This is an incredibly poor design choice (at Facebook we'd say "clowntown") as it makes it unusable with any sophisticated hashtable data structure that assumes reasonable randomness. That's what causes the quadratic growth in the sequential example with dense_hash_map.
The solution is to use better hash functions, not prime hash table sizes. Prime modulus will only make the problems harder to notice, but if you have a poor hash function, you're giving up every complexity guarantee. Note that even if you reduce modulo a prime > n, you'll still have the identity over the first n numbers.
Personally I just use folly::Hash (https://github.com/facebook/folly/blob/da08e63ce3bac9196b18d...) as it uses sane defaults for hash functions, and contrary to std::hash it's a polymorphic functor so you can just drop it as template argument without having to specify the key type: dense_hash_map<int, int, folly::Hash>.
The other reason dense_hash_map uses power-of-2 sizes (other than to avoid the modulo) is that it is sufficient to guarantee that the quadratic probing schedule is transitive, that is, it can reach all the slots of the table. Quadratic probing is used because it's very effective for unsuccessful lookups. You can find a table of expected probe counts at different load factors here:
Hash tables are a fine craft. While it's interesting to gain these experiences first-hand, this is an amateurish post and it should be taken with a grain of salt.

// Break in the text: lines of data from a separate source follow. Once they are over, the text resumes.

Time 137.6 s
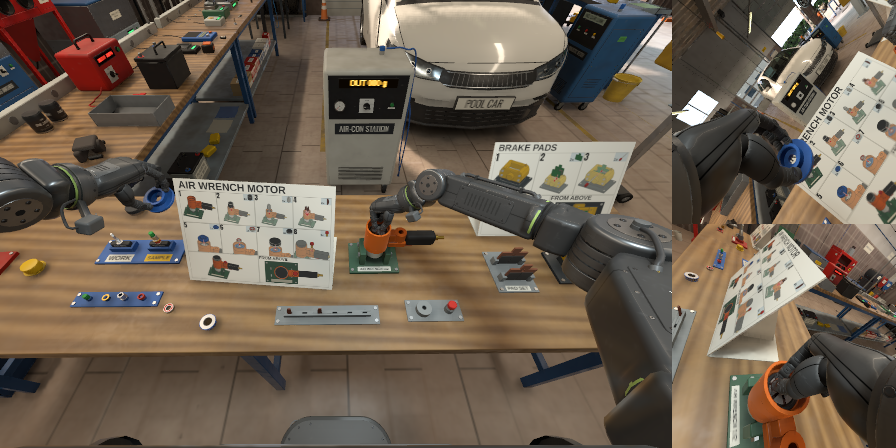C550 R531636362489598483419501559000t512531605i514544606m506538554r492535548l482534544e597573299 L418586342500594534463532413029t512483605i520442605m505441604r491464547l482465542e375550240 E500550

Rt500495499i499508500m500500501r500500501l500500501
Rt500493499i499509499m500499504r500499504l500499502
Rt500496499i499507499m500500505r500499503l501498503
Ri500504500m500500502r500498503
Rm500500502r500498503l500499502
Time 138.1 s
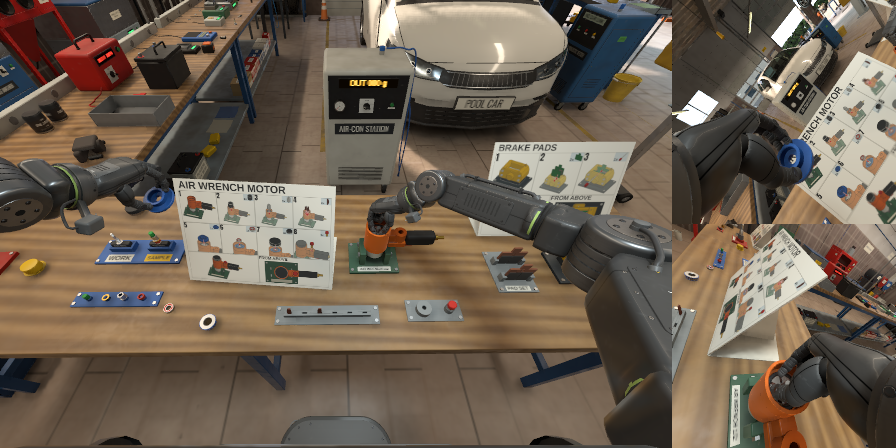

Yes, probably true that requiring a non-broken hash function is strictly better than his preferred prime modulus workaround. Okay, so? If you notice, the whole post keeps comparing a power-of-two version of his hashtable as well. Other than the one graph showing pathological behaviour of dense_hash with in-order inputs, everything in the post applies assuming a reasonable hash function.
> Other than the one graph showing pathological behaviour of dense_hash with in-order inputs
That's a pathological behavior of std::hash, not of dense_hash.
> everything in the post applies assuming a reasonable hash function.
No, see this paragraph:
All of these problems are solvable if you’re careful about choosing a hash
function that’s appropriate for your inputs. But that’s not a good user
experience: You now always have to be vigilant when using
hashtables. Sometimes that’s OK, but sometimes you just want to not have to
think too much about this. You just want something that works and doesn’t
randomly get slow. That’s why I decided to make my hashtable use prime
number sizes by default and to only give an option for using powers of two.
Nonsense. GCC developers have absolutely no way of knowing or guessing how the distribution of all integers map into the domain of positive integers. And any guess (without knowledge of the specific application domain) would have as many degenerate cases as the identity.
Maybe heuristically Facebook found some better general purpose hashes for their use case. But "clowntown" is a denigration.
As far as I can see all the graphs but one use random numbers, so hashing won't add anything given good randomness.
I've heard good arguments why linear probing should perform as well as quadratic probing when using Robin Hood bucket stealing, e.g. http://codecapsule.com/2013/11/11/robin-hood-hashing/#commen...
> Note that even if you reduce modulo a prime > n, you'll still have the identity over the first n numbers.
Which can be great! E.g. Python uses the identity function for number hashes, because if you're inserting mostly sequential numbers into a dict this gives you better cache performance.
That's a good idea when you control both the hash function and the hashtable implementation, as in the Python interpreter, so you can make assumptions on both sides.
My point was that when using composable templates, as in the STL, the hash function should not make any assumptions about the hash table, and vice versa.
IS it really that good?
If you end up having to probe a lot with linear probing, it is likely you have a bad hash function, which is the same reason you give against prime modulus (that they are a stopgap more than a solution).
Second, don't you end up having to jump all over the place, which means cache misses, that are way more expensive that a few probes on consecutive slots?
That means it's not amateurish: it was an intentional decision, likely by somebody who implements hash functions for a living, who gave thought to what the appropriate default should be. It is a trivial perfect hash, of course.
(And clarified in another reply that it was meant only in respect to hash-tables, not the authors programming skill in general)
(s)he did call it an incredibly poor design choice, however. Which it may or may not be, regardless of whether GCC developers are amateurish or not.
Can you add me to the list of people to contact when you get it off the ground? Cheers.